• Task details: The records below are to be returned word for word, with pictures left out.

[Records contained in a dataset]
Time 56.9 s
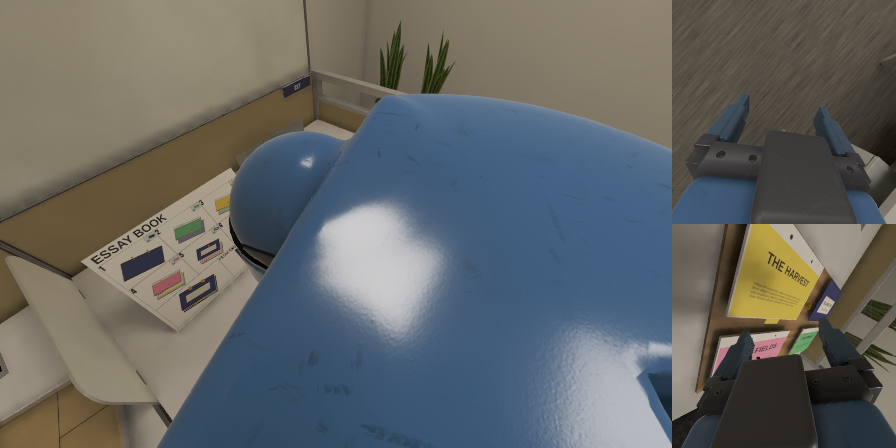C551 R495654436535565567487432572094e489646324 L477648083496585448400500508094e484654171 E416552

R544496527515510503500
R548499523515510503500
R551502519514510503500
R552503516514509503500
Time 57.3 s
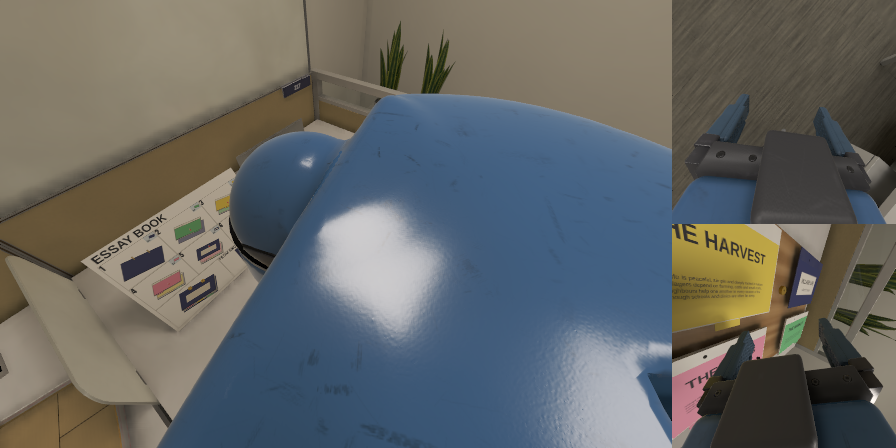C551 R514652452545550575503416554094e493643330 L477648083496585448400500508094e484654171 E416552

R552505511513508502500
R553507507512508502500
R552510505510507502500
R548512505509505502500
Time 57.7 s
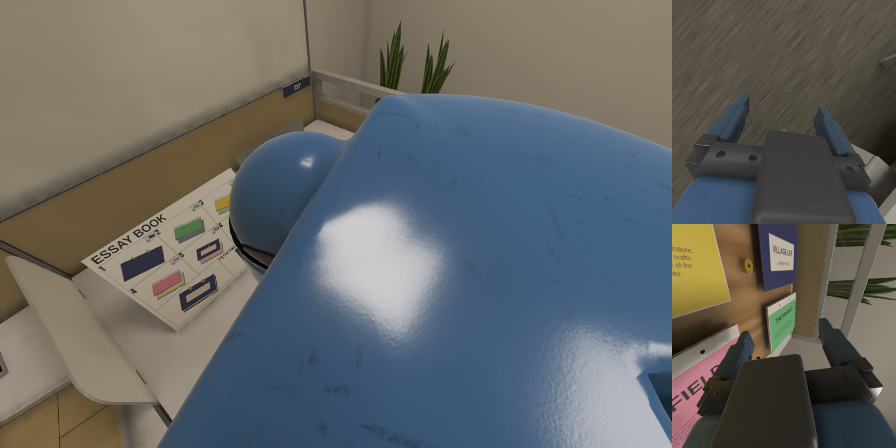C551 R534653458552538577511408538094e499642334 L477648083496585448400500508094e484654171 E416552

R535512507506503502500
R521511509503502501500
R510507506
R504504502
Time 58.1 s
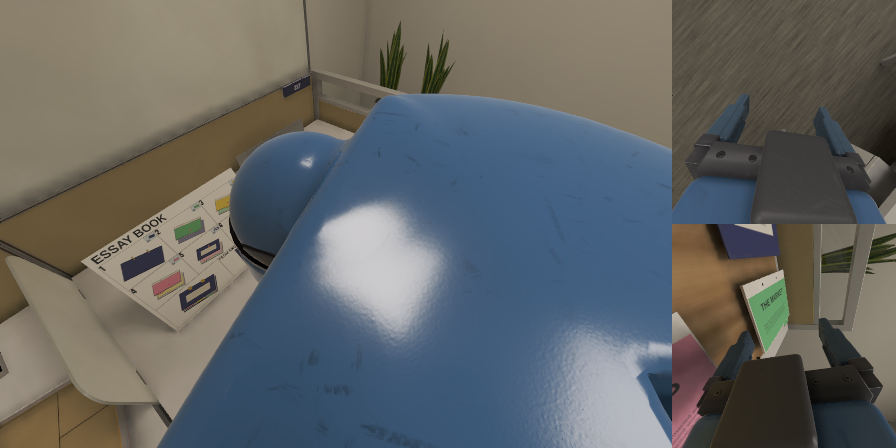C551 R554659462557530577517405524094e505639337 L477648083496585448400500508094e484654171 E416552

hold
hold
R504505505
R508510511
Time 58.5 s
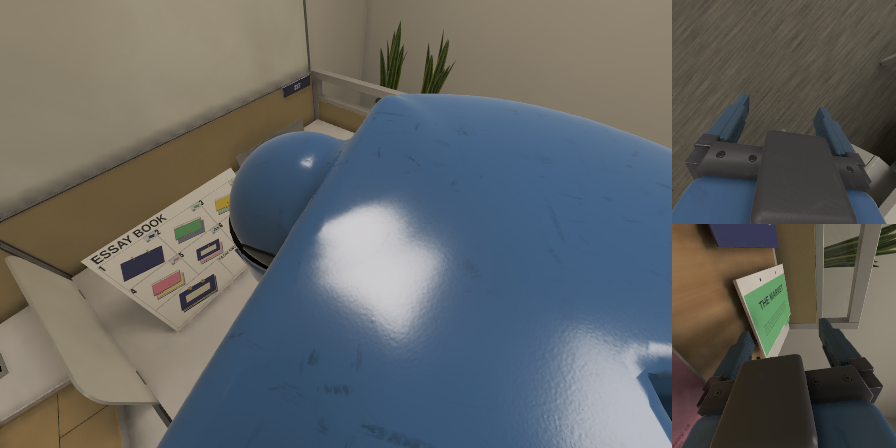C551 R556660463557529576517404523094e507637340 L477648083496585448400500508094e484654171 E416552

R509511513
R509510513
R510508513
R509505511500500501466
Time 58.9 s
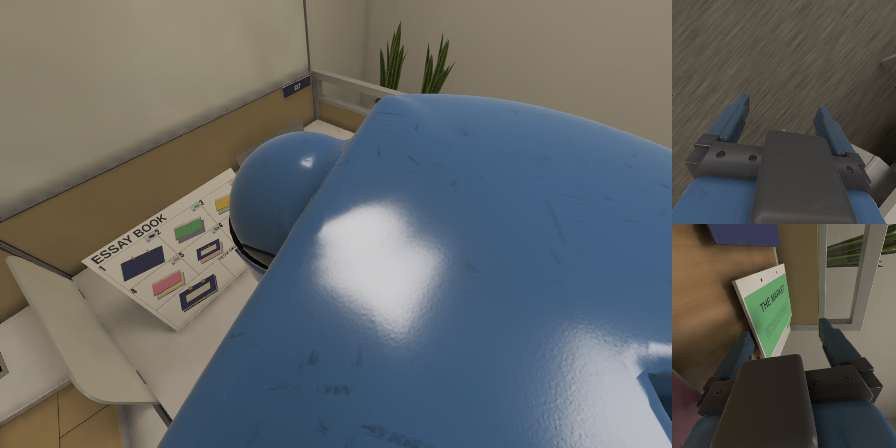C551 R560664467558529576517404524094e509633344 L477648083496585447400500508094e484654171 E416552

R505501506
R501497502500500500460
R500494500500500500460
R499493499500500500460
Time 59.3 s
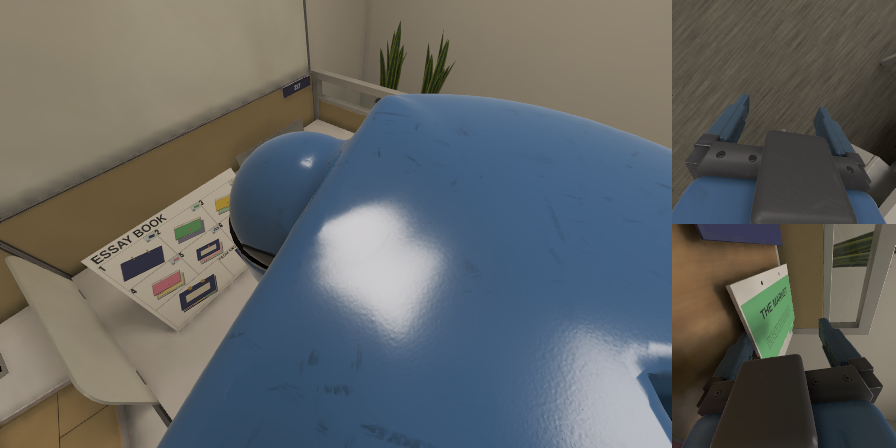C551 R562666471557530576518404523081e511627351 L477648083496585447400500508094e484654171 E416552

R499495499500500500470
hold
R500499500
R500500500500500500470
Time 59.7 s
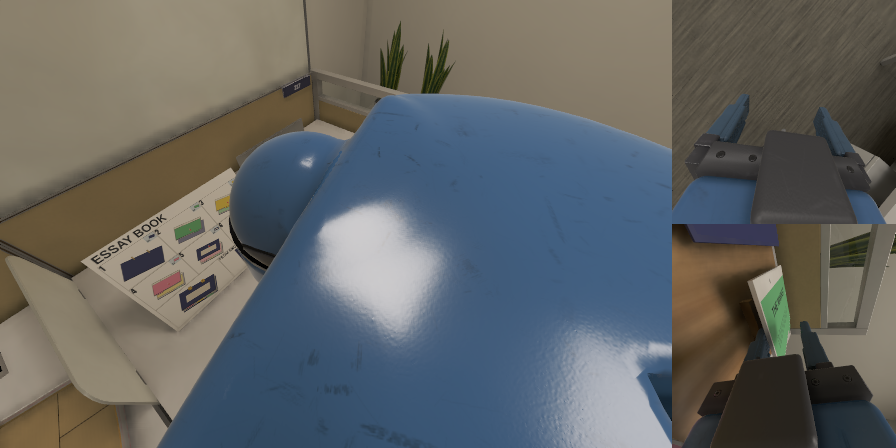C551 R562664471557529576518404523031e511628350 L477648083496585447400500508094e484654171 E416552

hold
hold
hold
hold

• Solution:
Time 56.9 s
C551 R495654436535565567487432572094e489646324 L477648083496585448400500508094e484654171 E416552

R544496527515510503500
R548499523515510503500
R551502519514510503500
R552503516514509503500
Time 57.3 s
C551 R514652452545550575503416554094e493643330 L477648083496585448400500508094e484654171 E416552

R552505511513508502500
R553507507512508502500
R552510505510507502500
R548512505509505502500
Time 57.7 s
C551 R534653458552538577511408538094e499642334 L477648083496585448400500508094e484654171 E416552

R535512507506503502500
R521511509503502501500
R510507506
R504504502
Time 58.1 s
C551 R554659462557530577517405524094e505639337 L477648083496585448400500508094e484654171 E416552

hold
hold
R504505505
R508510511
Time 58.5 s
C551 R556660463557529576517404523094e507637340 L477648083496585448400500508094e484654171 E416552

R509511513
R509510513
R510508513
R509505511500500501466
Time 58.9 s
C551 R560664467558529576517404524094e509633344 L477648083496585447400500508094e484654171 E416552

R505501506
R501497502500500500460
R500494500500500500460
R499493499500500500460
Time 59.3 s
C551 R562666471557530576518404523081e511627351 L477648083496585447400500508094e484654171 E416552

R499495499500500500470
hold
R500499500
R500500500500500500470
Time 59.7 s
C551 R562664471557529576518404523031e511628350 L477648083496585447400500508094e484654171 E416552

hold
hold
hold
hold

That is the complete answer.